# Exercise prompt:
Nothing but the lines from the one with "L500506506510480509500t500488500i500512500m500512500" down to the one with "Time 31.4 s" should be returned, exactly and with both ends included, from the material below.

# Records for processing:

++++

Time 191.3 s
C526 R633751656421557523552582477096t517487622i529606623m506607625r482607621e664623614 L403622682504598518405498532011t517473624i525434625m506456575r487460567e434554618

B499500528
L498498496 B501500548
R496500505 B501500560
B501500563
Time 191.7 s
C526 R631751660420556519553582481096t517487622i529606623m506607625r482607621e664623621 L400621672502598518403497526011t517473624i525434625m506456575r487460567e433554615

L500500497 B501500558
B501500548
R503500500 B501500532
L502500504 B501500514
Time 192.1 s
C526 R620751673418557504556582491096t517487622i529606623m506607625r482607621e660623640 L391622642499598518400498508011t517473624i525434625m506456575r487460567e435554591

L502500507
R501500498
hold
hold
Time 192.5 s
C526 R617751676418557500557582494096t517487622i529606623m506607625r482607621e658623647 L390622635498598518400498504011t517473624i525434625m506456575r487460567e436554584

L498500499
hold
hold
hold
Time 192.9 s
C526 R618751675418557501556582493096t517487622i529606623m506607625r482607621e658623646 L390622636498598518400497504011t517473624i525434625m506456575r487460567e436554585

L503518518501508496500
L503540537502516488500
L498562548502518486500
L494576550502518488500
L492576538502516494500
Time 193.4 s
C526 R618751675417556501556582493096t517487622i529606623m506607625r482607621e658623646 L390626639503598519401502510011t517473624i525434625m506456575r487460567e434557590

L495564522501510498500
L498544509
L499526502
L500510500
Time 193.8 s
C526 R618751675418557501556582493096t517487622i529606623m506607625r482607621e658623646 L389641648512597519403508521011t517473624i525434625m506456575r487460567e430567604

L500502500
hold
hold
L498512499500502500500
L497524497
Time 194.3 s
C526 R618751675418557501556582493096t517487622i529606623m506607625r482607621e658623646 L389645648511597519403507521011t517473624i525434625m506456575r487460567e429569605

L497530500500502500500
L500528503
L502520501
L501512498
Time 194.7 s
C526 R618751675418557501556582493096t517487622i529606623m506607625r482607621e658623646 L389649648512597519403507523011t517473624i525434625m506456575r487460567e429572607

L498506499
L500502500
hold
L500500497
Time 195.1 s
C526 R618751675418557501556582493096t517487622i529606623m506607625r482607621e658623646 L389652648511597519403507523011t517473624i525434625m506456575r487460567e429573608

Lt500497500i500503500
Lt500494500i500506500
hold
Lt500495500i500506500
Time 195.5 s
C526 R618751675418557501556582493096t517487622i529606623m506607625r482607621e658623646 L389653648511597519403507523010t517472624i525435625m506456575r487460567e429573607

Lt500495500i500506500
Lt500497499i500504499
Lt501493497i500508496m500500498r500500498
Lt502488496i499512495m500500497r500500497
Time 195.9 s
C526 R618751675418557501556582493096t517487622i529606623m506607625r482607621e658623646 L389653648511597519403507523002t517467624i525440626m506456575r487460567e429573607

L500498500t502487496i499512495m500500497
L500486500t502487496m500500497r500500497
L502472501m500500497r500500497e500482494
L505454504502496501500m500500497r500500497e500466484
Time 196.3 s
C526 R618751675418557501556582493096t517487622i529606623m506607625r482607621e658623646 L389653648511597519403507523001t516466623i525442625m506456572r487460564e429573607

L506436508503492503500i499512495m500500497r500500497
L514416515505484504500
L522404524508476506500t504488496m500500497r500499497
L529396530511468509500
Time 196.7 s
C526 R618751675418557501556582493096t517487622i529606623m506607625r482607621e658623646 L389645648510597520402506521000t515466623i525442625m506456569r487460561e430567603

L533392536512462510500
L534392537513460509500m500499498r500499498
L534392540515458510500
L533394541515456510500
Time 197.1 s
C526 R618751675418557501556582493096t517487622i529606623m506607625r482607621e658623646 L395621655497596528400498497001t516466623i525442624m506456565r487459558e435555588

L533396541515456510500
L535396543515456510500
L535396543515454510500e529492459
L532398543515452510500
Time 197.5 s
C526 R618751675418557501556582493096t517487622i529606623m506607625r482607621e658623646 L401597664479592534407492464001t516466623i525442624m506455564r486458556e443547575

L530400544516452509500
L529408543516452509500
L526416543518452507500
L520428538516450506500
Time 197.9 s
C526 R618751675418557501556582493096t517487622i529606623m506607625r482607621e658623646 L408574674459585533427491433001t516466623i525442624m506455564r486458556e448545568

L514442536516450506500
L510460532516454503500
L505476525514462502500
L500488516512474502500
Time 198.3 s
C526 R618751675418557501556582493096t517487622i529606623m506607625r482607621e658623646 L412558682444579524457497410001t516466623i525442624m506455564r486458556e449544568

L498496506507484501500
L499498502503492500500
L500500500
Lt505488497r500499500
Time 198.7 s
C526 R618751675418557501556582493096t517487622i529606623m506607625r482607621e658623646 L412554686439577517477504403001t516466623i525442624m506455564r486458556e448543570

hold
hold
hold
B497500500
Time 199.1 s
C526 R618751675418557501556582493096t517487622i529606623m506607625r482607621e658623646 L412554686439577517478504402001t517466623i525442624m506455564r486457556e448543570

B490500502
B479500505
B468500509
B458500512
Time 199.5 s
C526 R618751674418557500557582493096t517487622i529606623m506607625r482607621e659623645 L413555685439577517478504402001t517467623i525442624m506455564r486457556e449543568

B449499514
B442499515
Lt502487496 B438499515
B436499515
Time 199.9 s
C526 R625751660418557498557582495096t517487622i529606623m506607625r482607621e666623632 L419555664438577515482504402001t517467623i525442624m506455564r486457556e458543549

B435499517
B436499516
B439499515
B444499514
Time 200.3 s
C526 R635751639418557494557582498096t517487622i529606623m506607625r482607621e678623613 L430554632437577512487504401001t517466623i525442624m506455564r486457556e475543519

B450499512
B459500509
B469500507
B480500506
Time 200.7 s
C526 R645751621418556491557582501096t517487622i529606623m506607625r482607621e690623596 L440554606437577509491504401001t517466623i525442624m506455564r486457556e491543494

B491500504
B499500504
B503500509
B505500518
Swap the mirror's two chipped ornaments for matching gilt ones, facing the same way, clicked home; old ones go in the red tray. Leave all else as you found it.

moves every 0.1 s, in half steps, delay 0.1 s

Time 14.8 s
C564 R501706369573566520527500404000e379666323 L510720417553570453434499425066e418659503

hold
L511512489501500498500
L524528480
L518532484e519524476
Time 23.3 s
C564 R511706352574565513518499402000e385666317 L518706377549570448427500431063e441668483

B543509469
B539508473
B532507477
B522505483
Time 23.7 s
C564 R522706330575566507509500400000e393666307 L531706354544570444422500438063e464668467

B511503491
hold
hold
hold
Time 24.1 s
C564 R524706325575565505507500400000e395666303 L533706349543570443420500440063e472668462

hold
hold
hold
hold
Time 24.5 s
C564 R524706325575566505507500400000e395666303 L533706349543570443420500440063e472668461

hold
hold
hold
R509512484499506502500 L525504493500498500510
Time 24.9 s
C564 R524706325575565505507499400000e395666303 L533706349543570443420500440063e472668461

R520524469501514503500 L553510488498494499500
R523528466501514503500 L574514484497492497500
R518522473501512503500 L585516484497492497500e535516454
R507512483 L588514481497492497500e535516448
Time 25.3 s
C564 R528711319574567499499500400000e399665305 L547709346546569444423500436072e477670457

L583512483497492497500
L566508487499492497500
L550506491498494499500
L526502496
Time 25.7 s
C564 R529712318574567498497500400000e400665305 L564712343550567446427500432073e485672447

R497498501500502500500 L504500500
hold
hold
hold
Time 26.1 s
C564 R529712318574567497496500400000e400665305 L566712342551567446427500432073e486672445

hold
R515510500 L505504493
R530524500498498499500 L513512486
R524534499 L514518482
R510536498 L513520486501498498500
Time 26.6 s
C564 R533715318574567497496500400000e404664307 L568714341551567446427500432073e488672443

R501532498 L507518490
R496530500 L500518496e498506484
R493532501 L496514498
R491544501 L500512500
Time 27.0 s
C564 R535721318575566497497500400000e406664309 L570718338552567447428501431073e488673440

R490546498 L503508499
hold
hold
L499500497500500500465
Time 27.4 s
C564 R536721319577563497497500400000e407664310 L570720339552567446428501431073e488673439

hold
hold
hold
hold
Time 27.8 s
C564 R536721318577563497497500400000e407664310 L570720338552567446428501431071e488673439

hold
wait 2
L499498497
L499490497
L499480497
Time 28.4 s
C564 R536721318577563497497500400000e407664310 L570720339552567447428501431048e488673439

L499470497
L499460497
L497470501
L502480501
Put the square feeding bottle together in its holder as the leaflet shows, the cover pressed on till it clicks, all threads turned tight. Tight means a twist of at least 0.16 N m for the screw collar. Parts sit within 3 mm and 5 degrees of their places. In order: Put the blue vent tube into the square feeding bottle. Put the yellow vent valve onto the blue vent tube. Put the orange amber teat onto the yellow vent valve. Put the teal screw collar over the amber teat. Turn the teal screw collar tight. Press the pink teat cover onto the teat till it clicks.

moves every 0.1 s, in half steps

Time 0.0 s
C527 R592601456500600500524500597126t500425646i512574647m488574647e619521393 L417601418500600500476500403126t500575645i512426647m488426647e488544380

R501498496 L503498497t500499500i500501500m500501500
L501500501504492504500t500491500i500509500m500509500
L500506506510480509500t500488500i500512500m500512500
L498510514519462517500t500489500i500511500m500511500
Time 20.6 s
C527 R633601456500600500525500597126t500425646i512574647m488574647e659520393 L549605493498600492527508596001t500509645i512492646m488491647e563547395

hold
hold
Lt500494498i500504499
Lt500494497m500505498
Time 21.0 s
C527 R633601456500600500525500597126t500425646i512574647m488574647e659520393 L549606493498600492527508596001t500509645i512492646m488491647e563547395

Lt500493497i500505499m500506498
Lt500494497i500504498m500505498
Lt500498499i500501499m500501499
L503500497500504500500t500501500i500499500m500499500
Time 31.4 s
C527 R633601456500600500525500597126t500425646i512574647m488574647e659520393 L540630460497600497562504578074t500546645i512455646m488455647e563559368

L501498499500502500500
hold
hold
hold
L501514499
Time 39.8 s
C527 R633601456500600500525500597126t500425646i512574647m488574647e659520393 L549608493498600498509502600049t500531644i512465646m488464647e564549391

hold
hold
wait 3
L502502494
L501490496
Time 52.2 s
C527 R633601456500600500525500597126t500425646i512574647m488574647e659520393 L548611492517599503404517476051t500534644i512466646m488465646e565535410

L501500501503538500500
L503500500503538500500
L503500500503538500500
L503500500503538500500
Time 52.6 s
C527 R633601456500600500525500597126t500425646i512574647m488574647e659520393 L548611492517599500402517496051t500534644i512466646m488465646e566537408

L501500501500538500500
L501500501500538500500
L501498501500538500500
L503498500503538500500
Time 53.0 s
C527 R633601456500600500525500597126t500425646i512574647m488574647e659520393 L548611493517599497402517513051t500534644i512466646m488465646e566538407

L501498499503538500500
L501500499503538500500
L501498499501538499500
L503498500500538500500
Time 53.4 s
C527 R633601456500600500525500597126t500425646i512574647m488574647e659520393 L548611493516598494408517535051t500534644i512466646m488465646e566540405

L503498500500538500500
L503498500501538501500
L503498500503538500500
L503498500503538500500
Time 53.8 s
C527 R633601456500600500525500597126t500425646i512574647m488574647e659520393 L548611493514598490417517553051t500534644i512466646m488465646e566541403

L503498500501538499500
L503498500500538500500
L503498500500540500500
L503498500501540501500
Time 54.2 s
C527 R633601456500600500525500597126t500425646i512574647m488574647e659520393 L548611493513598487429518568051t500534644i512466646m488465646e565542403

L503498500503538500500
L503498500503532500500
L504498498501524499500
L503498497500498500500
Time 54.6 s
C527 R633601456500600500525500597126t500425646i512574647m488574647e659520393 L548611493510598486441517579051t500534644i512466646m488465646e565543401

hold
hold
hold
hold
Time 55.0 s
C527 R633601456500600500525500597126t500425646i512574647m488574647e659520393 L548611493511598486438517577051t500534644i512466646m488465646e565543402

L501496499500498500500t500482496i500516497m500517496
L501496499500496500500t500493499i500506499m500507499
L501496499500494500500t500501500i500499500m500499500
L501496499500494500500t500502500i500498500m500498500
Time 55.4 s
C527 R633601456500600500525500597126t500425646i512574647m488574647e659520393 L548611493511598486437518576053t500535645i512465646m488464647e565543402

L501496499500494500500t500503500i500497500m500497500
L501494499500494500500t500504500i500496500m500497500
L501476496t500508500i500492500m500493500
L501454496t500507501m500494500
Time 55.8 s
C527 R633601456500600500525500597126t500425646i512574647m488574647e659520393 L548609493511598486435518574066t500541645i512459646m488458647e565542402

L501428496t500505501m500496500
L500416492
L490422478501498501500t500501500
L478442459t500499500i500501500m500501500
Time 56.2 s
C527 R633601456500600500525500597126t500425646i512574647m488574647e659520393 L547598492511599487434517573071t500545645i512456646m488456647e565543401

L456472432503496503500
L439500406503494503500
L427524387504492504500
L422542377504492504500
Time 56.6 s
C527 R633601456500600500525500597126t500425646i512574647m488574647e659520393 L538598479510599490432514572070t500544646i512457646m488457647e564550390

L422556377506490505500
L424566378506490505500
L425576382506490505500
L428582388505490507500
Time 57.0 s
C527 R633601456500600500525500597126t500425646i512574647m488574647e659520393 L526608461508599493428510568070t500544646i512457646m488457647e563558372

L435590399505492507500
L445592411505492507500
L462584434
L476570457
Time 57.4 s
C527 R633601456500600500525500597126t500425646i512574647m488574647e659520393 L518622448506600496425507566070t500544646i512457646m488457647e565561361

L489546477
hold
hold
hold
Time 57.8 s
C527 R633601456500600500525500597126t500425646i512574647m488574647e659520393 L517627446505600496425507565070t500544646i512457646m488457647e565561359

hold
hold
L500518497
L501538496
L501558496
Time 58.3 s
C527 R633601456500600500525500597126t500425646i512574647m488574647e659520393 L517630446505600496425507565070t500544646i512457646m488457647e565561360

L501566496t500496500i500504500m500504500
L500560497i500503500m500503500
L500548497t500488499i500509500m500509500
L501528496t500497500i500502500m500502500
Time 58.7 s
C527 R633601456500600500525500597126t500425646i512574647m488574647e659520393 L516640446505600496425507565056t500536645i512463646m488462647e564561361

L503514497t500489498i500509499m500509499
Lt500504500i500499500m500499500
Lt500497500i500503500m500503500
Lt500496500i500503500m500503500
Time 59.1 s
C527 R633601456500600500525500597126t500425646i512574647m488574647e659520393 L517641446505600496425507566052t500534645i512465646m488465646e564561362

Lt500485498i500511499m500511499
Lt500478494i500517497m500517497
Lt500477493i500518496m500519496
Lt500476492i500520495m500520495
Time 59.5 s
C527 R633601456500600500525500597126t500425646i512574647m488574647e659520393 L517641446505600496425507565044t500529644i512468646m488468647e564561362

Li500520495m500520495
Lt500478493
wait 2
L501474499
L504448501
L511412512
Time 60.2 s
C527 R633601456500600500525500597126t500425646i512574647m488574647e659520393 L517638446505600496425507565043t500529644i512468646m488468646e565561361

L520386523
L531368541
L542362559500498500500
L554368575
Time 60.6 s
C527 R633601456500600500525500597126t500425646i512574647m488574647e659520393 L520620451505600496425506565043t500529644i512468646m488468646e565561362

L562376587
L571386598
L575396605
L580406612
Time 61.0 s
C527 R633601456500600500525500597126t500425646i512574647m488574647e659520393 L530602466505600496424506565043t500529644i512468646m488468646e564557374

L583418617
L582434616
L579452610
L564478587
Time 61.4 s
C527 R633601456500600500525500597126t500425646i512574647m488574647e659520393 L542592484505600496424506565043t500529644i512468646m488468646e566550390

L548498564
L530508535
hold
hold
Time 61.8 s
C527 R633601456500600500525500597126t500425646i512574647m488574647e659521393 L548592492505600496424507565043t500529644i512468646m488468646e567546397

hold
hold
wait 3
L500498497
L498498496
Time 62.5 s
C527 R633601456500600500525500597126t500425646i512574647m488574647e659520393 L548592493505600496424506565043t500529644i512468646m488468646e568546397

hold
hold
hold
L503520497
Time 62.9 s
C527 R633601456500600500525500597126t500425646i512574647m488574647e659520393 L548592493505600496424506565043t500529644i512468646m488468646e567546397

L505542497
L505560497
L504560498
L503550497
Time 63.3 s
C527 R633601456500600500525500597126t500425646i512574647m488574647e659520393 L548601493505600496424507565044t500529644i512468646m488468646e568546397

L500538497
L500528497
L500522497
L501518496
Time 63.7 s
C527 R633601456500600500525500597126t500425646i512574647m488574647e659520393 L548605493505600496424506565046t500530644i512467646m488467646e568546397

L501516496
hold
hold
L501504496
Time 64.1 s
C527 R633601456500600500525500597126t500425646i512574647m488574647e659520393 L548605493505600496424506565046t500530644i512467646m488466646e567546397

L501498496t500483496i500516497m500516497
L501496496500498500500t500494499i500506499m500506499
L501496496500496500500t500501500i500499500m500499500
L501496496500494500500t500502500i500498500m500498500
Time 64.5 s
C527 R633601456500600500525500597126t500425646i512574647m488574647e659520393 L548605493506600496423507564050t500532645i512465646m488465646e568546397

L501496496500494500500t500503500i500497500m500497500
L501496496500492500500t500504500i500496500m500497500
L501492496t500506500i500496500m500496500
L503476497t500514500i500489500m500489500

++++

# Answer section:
L500506506510480509500t500488500i500512500m500512500
L498510514519462517500t500489500i500511500m500511500
Time 20.6 s
C527 R633601456500600500525500597126t500425646i512574647m488574647e659520393 L549605493498600492527508596001t500509645i512492646m488491647e563547395

hold
hold
Lt500494498i500504499
Lt500494497m500505498
Time 21.0 s
C527 R633601456500600500525500597126t500425646i512574647m488574647e659520393 L549606493498600492527508596001t500509645i512492646m488491647e563547395

Lt500493497i500505499m500506498
Lt500494497i500504498m500505498
Lt500498499i500501499m500501499
L503500497500504500500t500501500i500499500m500499500
Time 31.4 s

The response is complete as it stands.